Berkley, the CEO of GAVI, the Vaccine Alliance, said he could understand why many students might feel apprehensive about leaving Brown, since the pandemic had disrupted their undergraduate experiences and shortened their valuable in-person time together. Though he didn’t attend Brown in the same circumstances, Berkley said he remembered the feeling of excitement mixed with trepidation: He felt it, too, at his undergraduate graduation 44 years ago, and again three years later as he received a degree from the Warren Alpert Medical School.

“I was… anxious about what awaited me beyond those doors,” he said. “Could I achieve my ambitious goals and make a difference? For me, a middle-class kid growing up in the projects, it was Brown that made me feel like I could.”

Berkley said that for all the Class of 2022 had endured, they had likely still found friends and professors from across disciplines and backgrounds who would inspire them forever. That was certainly the case for Berkley. As a student in the Program in Liberal Medical Education, he unexpectedly discovered a passion for Portuguese, which led him to destinations such as Senegal and Brazil. Those travels inspired his eventual career at the intersection of policy and public health. Since then, as head of GAVI, Berkley has helped protect half of the world’s children from deadly and debilitating diseases and has worked with the World Health Organization to oversee global COVID-19 vaccine management and distribution. 

Berkley encouraged the graduates to embrace the unexpected lessons they had learned during the pandemic — namely, to keep fighting for what they believed in, despite any criticism they may receive. It’s what he was determined to do, he shared, as he continued to promote the efficacy of COVID-19 vaccines even as disinformation about the vaccine spread across the United States.

“Find what is right for you and do it,” he said. “We need you to become champions of the truth.”

A ‘beautiful generational tradition’

Like other speakers at the Baccalaureate, Cooper Nelson didn’t shy away from the darkness of the pandemic in her prayer of thanksgiving — one of many prayers given by Jewish, Muslim, Hindu and other faith leaders at the University.
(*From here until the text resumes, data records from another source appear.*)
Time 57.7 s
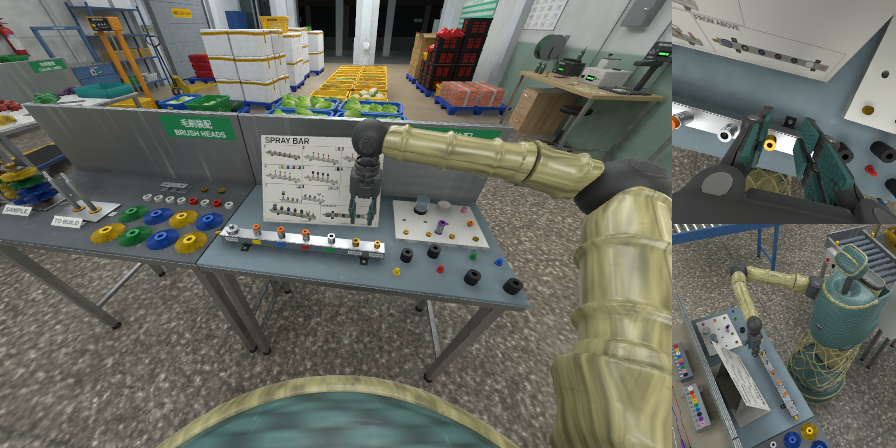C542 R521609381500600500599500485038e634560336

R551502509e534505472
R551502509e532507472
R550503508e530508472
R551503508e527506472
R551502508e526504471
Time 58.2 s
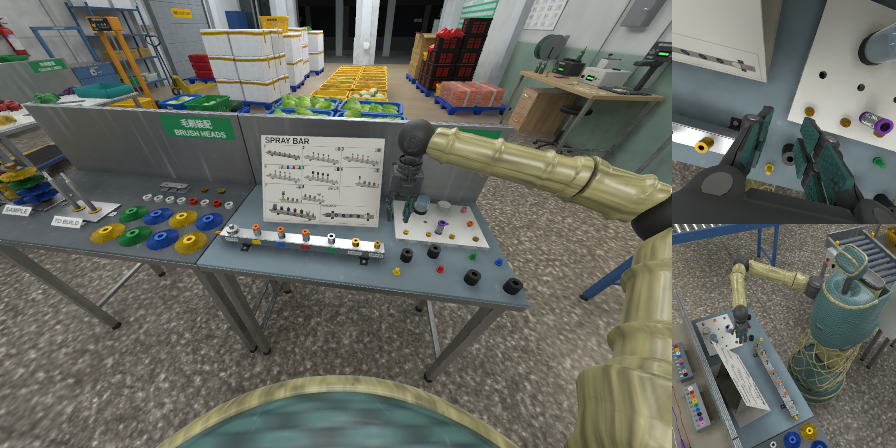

“This season both drew us together and tore us apart,” Cooper Nelson said. “Once deeply different in identity, language and aspiration, we forged friendships, bonds, took one another to heart — only then to be scattered without warning to virtual life restricted by fear and illness. We arrive today transformed by all that we know, by all that we’ve weathered, by all we’ve achieved nonetheless, alone and together.”

That message likely resonated with Sydney Taub and Allie Coonin, who took part in the Baccalaureate as both graduating seniors and performers. As first-year students in pre-pandemic times, Taub and Coonin had performed at the service with Fusion Dance Company, the oldest student-run ensemble of its kind on campus. Four years later, here they were again — in the same church, with the same dance company, feeling very different.

The pair explained that the company’s multicultural, multi-ethnic mission had gained new resonance since 2020, when the pandemic exposed systemic racial inequality across the United States and the Black Lives Matter movement accelerated nationwide. This year, the company partnered with the a cappella group Shades of Brown to perform “Light in the Hallway,” a Pentatonix song about someone who provides comfort to a grieving loved one.

“It’s a beautiful generational tradition,” Taub said. “To take part in the Baccalaureate as a first-year student, and then to progress to being celebrated there as a senior, has given me an opportunity to find new meaning in it.”